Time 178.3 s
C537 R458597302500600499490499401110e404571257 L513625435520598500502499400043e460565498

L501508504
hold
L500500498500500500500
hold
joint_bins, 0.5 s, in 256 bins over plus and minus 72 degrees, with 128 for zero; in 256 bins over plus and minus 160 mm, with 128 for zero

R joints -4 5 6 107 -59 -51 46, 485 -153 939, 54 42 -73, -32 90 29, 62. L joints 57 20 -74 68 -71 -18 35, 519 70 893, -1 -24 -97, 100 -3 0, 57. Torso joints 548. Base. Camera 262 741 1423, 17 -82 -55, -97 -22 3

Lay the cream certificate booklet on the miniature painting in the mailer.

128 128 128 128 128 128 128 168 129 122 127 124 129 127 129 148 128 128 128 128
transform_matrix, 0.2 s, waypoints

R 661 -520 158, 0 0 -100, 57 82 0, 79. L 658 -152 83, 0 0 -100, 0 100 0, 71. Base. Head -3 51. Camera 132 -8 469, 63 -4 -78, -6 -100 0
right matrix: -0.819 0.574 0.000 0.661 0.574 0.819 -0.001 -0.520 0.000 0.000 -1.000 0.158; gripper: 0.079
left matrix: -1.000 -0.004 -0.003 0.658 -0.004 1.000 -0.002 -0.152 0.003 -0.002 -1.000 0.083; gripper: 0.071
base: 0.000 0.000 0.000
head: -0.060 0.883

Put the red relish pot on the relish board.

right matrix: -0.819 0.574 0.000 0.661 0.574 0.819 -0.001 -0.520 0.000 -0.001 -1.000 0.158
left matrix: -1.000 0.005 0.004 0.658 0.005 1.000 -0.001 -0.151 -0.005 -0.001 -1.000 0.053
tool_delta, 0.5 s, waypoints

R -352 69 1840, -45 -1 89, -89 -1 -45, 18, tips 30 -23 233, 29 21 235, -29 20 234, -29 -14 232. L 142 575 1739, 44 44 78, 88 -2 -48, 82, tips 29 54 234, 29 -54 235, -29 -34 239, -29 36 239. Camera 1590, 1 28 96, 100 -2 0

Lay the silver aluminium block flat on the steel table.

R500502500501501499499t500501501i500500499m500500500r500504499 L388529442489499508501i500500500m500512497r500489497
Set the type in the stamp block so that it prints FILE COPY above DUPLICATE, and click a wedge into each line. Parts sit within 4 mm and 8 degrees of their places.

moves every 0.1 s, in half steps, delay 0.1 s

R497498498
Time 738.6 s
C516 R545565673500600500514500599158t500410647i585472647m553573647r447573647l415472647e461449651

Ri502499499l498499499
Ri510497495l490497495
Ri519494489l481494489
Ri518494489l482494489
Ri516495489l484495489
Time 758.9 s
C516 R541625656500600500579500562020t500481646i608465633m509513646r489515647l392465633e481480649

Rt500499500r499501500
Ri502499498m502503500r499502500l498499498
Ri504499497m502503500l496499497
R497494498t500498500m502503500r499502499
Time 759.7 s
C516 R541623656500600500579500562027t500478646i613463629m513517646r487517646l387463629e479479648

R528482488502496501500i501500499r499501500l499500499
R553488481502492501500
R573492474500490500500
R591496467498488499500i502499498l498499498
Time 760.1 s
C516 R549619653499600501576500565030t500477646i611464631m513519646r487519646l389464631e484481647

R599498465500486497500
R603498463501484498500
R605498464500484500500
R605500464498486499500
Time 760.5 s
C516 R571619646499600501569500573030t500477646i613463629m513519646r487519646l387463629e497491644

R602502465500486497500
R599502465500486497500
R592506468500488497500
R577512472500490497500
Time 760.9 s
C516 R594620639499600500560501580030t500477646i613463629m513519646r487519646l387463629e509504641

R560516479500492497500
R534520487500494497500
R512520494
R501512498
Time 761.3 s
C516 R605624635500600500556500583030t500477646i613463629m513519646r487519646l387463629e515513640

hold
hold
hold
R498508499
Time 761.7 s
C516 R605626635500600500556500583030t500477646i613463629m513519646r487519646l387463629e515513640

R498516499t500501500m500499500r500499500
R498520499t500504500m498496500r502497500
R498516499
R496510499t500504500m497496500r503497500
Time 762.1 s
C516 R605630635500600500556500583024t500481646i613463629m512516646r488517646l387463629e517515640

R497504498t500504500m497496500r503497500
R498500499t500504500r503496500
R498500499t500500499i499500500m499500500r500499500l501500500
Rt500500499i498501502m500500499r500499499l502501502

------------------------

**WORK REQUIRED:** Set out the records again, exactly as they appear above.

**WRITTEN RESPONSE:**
Time 178.3 s
C537 R458597302500600499490499401110e404571257 L513625435520598500502499400043e460565498

L501508504
hold
L500500498500500500500
hold
joint_bins, 0.5 s, in 256 bins over plus and minus 72 degrees, with 128 for zero; in 256 bins over plus and minus 160 mm, with 128 for zero

R joints -4 5 6 107 -59 -51 46, 485 -153 939, 54 42 -73, -32 90 29, 62. L joints 57 20 -74 68 -71 -18 35, 519 70 893, -1 -24 -97, 100 -3 0, 57. Torso joints 548. Base. Camera 262 741 1423, 17 -82 -55, -97 -22 3

Lay the cream certificate booklet on the miniature painting in the mailer.

128 128 128 128 128 128 128 168 129 122 127 124 129 127 129 148 128 128 128 128
transform_matrix, 0.2 s, waypoints

R 661 -520 158, 0 0 -100, 57 82 0, 79. L 658 -152 83, 0 0 -100, 0 100 0, 71. Base. Head -3 51. Camera 132 -8 469, 63 -4 -78, -6 -100 0
right matrix: -0.819 0.574 0.000 0.661 0.574 0.819 -0.001 -0.520 0.000 0.000 -1.000 0.158; gripper: 0.079
left matrix: -1.000 -0.004 -0.003 0.658 -0.004 1.000 -0.002 -0.152 0.003 -0.002 -1.000 0.083; gripper: 0.071
base: 0.000 0.000 0.000
head: -0.060 0.883

Put the red relish pot on the relish board.

right matrix: -0.819 0.574 0.000 0.661 0.574 0.819 -0.001 -0.520 0.000 -0.001 -1.000 0.158
left matrix: -1.000 0.005 0.004 0.658 0.005 1.000 -0.001 -0.151 -0.005 -0.001 -1.000 0.053
tool_delta, 0.5 s, waypoints

R -352 69 1840, -45 -1 89, -89 -1 -45, 18, tips 30 -23 233, 29 21 235, -29 20 234, -29 -14 232. L 142 575 1739, 44 44 78, 88 -2 -48, 82, tips 29 54 234, 29 -54 235, -29 -34 239, -29 36 239. Camera 1590, 1 28 96, 100 -2 0

Lay the silver aluminium block flat on the steel table.

R500502500501501499499t500501501i500500499m500500500r500504499 L388529442489499508501i500500500m500512497r500489497
Set the type in the stamp block so that it prints FILE COPY above DUPLICATE, and click a wedge into each line. Parts sit within 4 mm and 8 degrees of their places.

moves every 0.1 s, in half steps, delay 0.1 s

R497498498
Time 738.6 s
C516 R545565673500600500514500599158t500410647i585472647m553573647r447573647l415472647e461449651

Ri502499499l498499499
Ri510497495l490497495
Ri519494489l481494489
Ri518494489l482494489
Ri516495489l484495489
Time 758.9 s
C516 R541625656500600500579500562020t500481646i608465633m509513646r489515647l392465633e481480649

Rt500499500r499501500
Ri502499498m502503500r499502500l498499498
Ri504499497m502503500l496499497
R497494498t500498500m502503500r499502499
Time 759.7 s
C516 R541623656500600500579500562027t500478646i613463629m513517646r487517646l387463629e479479648

R528482488502496501500i501500499r499501500l499500499
R553488481502492501500
R573492474500490500500
R591496467498488499500i502499498l498499498
Time 760.1 s
C516 R549619653499600501576500565030t500477646i611464631m513519646r487519646l389464631e484481647

R599498465500486497500
R603498463501484498500
R605498464500484500500
R605500464498486499500
Time 760.5 s
C516 R571619646499600501569500573030t500477646i613463629m513519646r487519646l387463629e497491644

R602502465500486497500
R599502465500486497500
R592506468500488497500
R577512472500490497500
Time 760.9 s
C516 R594620639499600500560501580030t500477646i613463629m513519646r487519646l387463629e509504641

R560516479500492497500
R534520487500494497500
R512520494
R501512498
Time 761.3 s
C516 R605624635500600500556500583030t500477646i613463629m513519646r487519646l387463629e515513640

hold
hold
hold
R498508499
Time 761.7 s
C516 R605626635500600500556500583030t500477646i613463629m513519646r487519646l387463629e515513640

R498516499t500501500m500499500r500499500
R498520499t500504500m498496500r502497500
R498516499
R496510499t500504500m497496500r503497500
Time 762.1 s
C516 R605630635500600500556500583024t500481646i613463629m512516646r488517646l387463629e517515640

R497504498t500504500m497496500r503497500
R498500499t500504500r503496500
R498500499t500500499i499500500m499500500r500499500l501500500
Rt500500499i498501502m500500499r500499499l502501502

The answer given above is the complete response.